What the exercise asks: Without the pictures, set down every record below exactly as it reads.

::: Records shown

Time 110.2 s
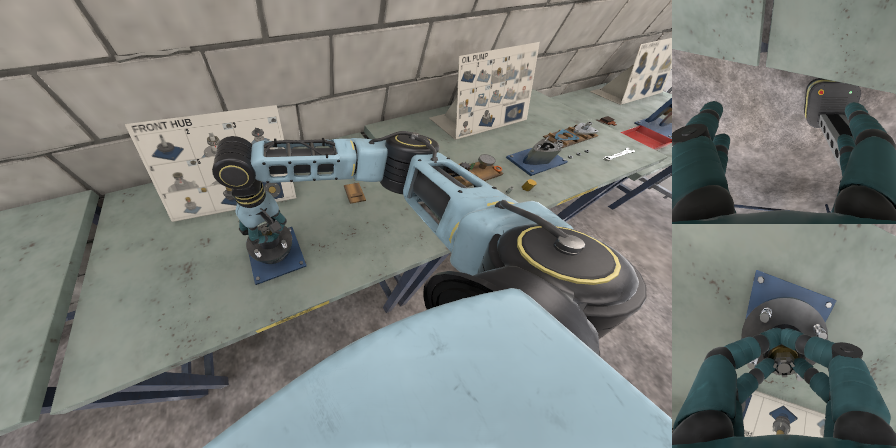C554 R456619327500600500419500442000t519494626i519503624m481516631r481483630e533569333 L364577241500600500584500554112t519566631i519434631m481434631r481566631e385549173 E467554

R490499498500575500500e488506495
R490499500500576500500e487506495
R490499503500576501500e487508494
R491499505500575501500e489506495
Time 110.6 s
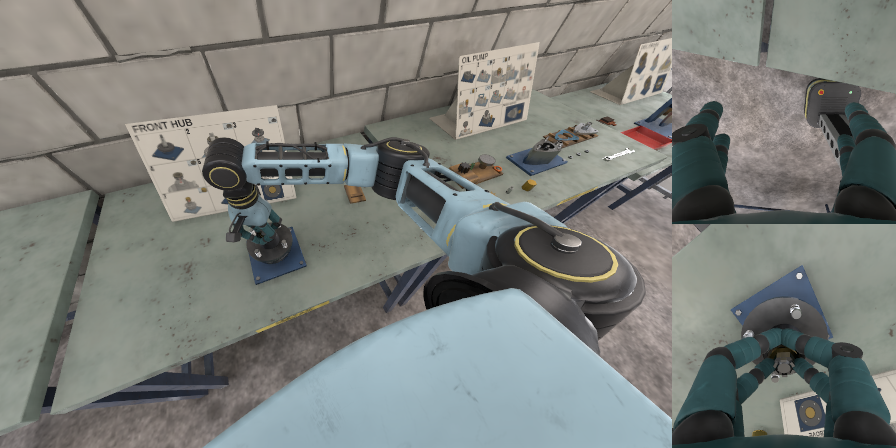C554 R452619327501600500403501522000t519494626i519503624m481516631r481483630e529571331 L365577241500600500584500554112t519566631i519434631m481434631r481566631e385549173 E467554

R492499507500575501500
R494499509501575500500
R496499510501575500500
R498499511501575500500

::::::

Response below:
Time 110.2 s
C554 R456619327500600500419500442000t519494626i519503624m481516631r481483630e533569333 L364577241500600500584500554112t519566631i519434631m481434631r481566631e385549173 E467554

R490499498500575500500e488506495
R490499500500576500500e487506495
R490499503500576501500e487508494
R491499505500575501500e489506495
Time 110.6 s
C554 R452619327501600500403501522000t519494626i519503624m481516631r481483630e529571331 L365577241500600500584500554112t519566631i519434631m481434631r481566631e385549173 E467554

R492499507500575501500
R494499509501575500500
R496499510501575500500
R498499511501575500500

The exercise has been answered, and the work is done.